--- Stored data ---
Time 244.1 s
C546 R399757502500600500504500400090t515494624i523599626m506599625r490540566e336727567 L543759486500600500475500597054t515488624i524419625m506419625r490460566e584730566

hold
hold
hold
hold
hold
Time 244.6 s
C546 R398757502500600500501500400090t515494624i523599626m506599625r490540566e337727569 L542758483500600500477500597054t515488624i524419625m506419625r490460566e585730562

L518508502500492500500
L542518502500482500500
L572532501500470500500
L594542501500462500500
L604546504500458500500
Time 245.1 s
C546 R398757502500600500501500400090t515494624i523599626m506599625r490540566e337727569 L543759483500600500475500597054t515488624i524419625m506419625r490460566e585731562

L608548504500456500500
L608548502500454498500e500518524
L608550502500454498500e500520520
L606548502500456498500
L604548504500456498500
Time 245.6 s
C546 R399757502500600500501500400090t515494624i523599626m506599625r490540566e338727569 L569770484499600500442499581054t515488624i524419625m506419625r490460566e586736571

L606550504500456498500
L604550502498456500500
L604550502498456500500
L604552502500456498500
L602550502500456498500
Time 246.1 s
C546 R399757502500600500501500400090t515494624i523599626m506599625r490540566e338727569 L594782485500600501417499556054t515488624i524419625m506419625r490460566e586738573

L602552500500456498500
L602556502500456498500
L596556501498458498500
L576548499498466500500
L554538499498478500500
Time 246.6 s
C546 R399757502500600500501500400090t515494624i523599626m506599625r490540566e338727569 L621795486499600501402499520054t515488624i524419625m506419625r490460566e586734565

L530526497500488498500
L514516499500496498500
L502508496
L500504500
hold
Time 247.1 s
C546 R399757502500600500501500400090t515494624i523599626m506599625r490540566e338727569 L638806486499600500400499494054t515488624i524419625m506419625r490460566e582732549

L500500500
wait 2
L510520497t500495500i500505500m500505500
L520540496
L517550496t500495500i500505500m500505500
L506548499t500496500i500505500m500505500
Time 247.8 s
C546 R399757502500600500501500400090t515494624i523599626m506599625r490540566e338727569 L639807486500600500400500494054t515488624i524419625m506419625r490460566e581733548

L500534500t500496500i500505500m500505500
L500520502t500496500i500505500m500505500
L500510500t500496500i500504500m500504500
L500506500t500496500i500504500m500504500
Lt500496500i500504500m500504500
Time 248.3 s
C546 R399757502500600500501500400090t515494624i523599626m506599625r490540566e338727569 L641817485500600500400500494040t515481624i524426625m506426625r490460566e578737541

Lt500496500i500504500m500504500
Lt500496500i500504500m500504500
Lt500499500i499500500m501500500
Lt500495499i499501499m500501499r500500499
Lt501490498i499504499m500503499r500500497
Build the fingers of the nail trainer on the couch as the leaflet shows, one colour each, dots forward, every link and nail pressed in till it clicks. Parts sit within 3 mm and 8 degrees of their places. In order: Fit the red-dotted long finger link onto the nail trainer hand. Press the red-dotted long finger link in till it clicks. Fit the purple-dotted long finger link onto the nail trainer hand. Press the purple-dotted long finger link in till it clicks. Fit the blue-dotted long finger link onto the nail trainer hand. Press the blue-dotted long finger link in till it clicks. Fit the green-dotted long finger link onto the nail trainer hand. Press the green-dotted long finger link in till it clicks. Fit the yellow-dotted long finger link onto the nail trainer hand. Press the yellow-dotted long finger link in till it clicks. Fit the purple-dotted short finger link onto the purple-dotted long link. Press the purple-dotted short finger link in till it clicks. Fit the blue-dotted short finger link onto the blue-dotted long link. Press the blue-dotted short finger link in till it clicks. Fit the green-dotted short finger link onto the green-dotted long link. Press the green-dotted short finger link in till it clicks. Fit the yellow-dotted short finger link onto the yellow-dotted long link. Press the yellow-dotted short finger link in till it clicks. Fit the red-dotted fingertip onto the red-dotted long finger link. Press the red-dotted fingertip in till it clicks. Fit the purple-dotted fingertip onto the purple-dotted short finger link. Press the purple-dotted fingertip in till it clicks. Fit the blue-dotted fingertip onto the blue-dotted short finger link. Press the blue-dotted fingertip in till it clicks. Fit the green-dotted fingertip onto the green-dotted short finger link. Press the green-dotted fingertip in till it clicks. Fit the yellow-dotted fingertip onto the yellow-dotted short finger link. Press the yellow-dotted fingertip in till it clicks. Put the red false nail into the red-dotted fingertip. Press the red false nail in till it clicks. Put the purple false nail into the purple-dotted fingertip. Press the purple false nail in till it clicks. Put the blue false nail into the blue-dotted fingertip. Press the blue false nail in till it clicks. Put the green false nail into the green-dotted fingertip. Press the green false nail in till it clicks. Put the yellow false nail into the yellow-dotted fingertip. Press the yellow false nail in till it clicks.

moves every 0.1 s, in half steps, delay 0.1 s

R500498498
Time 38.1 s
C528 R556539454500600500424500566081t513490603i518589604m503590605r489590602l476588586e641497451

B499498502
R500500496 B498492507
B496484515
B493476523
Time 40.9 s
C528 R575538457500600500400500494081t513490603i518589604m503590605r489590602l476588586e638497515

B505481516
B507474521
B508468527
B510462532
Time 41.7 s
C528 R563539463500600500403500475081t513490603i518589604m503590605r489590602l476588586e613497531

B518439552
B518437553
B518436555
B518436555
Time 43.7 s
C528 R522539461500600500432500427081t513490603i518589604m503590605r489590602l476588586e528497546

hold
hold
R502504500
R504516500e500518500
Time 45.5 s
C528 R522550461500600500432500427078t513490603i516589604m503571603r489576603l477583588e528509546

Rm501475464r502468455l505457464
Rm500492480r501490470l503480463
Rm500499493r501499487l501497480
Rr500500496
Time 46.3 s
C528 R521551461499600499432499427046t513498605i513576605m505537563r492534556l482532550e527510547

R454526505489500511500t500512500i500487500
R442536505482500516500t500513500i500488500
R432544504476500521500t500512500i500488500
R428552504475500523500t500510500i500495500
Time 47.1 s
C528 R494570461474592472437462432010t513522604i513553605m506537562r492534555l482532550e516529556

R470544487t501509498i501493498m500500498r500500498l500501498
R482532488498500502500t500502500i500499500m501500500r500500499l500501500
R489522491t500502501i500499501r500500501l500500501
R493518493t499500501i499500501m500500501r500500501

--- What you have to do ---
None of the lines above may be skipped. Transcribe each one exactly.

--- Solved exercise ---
Time 244.1 s
C546 R399757502500600500504500400090t515494624i523599626m506599625r490540566e336727567 L543759486500600500475500597054t515488624i524419625m506419625r490460566e584730566

hold
hold
hold
hold
hold
Time 244.6 s
C546 R398757502500600500501500400090t515494624i523599626m506599625r490540566e337727569 L542758483500600500477500597054t515488624i524419625m506419625r490460566e585730562

L518508502500492500500
L542518502500482500500
L572532501500470500500
L594542501500462500500
L604546504500458500500
Time 245.1 s
C546 R398757502500600500501500400090t515494624i523599626m506599625r490540566e337727569 L543759483500600500475500597054t515488624i524419625m506419625r490460566e585731562

L608548504500456500500
L608548502500454498500e500518524
L608550502500454498500e500520520
L606548502500456498500
L604548504500456498500
Time 245.6 s
C546 R399757502500600500501500400090t515494624i523599626m506599625r490540566e338727569 L569770484499600500442499581054t515488624i524419625m506419625r490460566e586736571

L606550504500456498500
L604550502498456500500
L604550502498456500500
L604552502500456498500
L602550502500456498500
Time 246.1 s
C546 R399757502500600500501500400090t515494624i523599626m506599625r490540566e338727569 L594782485500600501417499556054t515488624i524419625m506419625r490460566e586738573

L602552500500456498500
L602556502500456498500
L596556501498458498500
L576548499498466500500
L554538499498478500500
Time 246.6 s
C546 R399757502500600500501500400090t515494624i523599626m506599625r490540566e338727569 L621795486499600501402499520054t515488624i524419625m506419625r490460566e586734565

L530526497500488498500
L514516499500496498500
L502508496
L500504500
hold
Time 247.1 s
C546 R399757502500600500501500400090t515494624i523599626m506599625r490540566e338727569 L638806486499600500400499494054t515488624i524419625m506419625r490460566e582732549

L500500500
wait 2
L510520497t500495500i500505500m500505500
L520540496
L517550496t500495500i500505500m500505500
L506548499t500496500i500505500m500505500
Time 247.8 s
C546 R399757502500600500501500400090t515494624i523599626m506599625r490540566e338727569 L639807486500600500400500494054t515488624i524419625m506419625r490460566e581733548

L500534500t500496500i500505500m500505500
L500520502t500496500i500505500m500505500
L500510500t500496500i500504500m500504500
L500506500t500496500i500504500m500504500
Lt500496500i500504500m500504500
Time 248.3 s
C546 R399757502500600500501500400090t515494624i523599626m506599625r490540566e338727569 L641817485500600500400500494040t515481624i524426625m506426625r490460566e578737541

Lt500496500i500504500m500504500
Lt500496500i500504500m500504500
Lt500499500i499500500m501500500
Lt500495499i499501499m500501499r500500499
Lt501490498i499504499m500503499r500500497
Build the fingers of the nail trainer on the couch as the leaflet shows, one colour each, dots forward, every link and nail pressed in till it clicks. Parts sit within 3 mm and 8 degrees of their places. In order: Fit the red-dotted long finger link onto the nail trainer hand. Press the red-dotted long finger link in till it clicks. Fit the purple-dotted long finger link onto the nail trainer hand. Press the purple-dotted long finger link in till it clicks. Fit the blue-dotted long finger link onto the nail trainer hand. Press the blue-dotted long finger link in till it clicks. Fit the green-dotted long finger link onto the nail trainer hand. Press the green-dotted long finger link in till it clicks. Fit the yellow-dotted long finger link onto the nail trainer hand. Press the yellow-dotted long finger link in till it clicks. Fit the purple-dotted short finger link onto the purple-dotted long link. Press the purple-dotted short finger link in till it clicks. Fit the blue-dotted short finger link onto the blue-dotted long link. Press the blue-dotted short finger link in till it clicks. Fit the green-dotted short finger link onto the green-dotted long link. Press the green-dotted short finger link in till it clicks. Fit the yellow-dotted short finger link onto the yellow-dotted long link. Press the yellow-dotted short finger link in till it clicks. Fit the red-dotted fingertip onto the red-dotted long finger link. Press the red-dotted fingertip in till it clicks. Fit the purple-dotted fingertip onto the purple-dotted short finger link. Press the purple-dotted fingertip in till it clicks. Fit the blue-dotted fingertip onto the blue-dotted short finger link. Press the blue-dotted fingertip in till it clicks. Fit the green-dotted fingertip onto the green-dotted short finger link. Press the green-dotted fingertip in till it clicks. Fit the yellow-dotted fingertip onto the yellow-dotted short finger link. Press the yellow-dotted fingertip in till it clicks. Put the red false nail into the red-dotted fingertip. Press the red false nail in till it clicks. Put the purple false nail into the purple-dotted fingertip. Press the purple false nail in till it clicks. Put the blue false nail into the blue-dotted fingertip. Press the blue false nail in till it clicks. Put the green false nail into the green-dotted fingertip. Press the green false nail in till it clicks. Put the yellow false nail into the yellow-dotted fingertip. Press the yellow false nail in till it clicks.

moves every 0.1 s, in half steps, delay 0.1 s

R500498498
Time 38.1 s
C528 R556539454500600500424500566081t513490603i518589604m503590605r489590602l476588586e641497451

B499498502
R500500496 B498492507
B496484515
B493476523
Time 40.9 s
C528 R575538457500600500400500494081t513490603i518589604m503590605r489590602l476588586e638497515

B505481516
B507474521
B508468527
B510462532
Time 41.7 s
C528 R563539463500600500403500475081t513490603i518589604m503590605r489590602l476588586e613497531

B518439552
B518437553
B518436555
B518436555
Time 43.7 s
C528 R522539461500600500432500427081t513490603i518589604m503590605r489590602l476588586e528497546

hold
hold
R502504500
R504516500e500518500
Time 45.5 s
C528 R522550461500600500432500427078t513490603i516589604m503571603r489576603l477583588e528509546

Rm501475464r502468455l505457464
Rm500492480r501490470l503480463
Rm500499493r501499487l501497480
Rr500500496
Time 46.3 s
C528 R521551461499600499432499427046t513498605i513576605m505537563r492534556l482532550e527510547

R454526505489500511500t500512500i500487500
R442536505482500516500t500513500i500488500
R432544504476500521500t500512500i500488500
R428552504475500523500t500510500i500495500
Time 47.1 s
C528 R494570461474592472437462432010t513522604i513553605m506537562r492534555l482532550e516529556

R470544487t501509498i501493498m500500498r500500498l500501498
R482532488498500502500t500502500i500499500m501500500r500500499l500501500
R489522491t500502501i500499501r500500501l500500501
R493518493t499500501i499500501m500500501r500500501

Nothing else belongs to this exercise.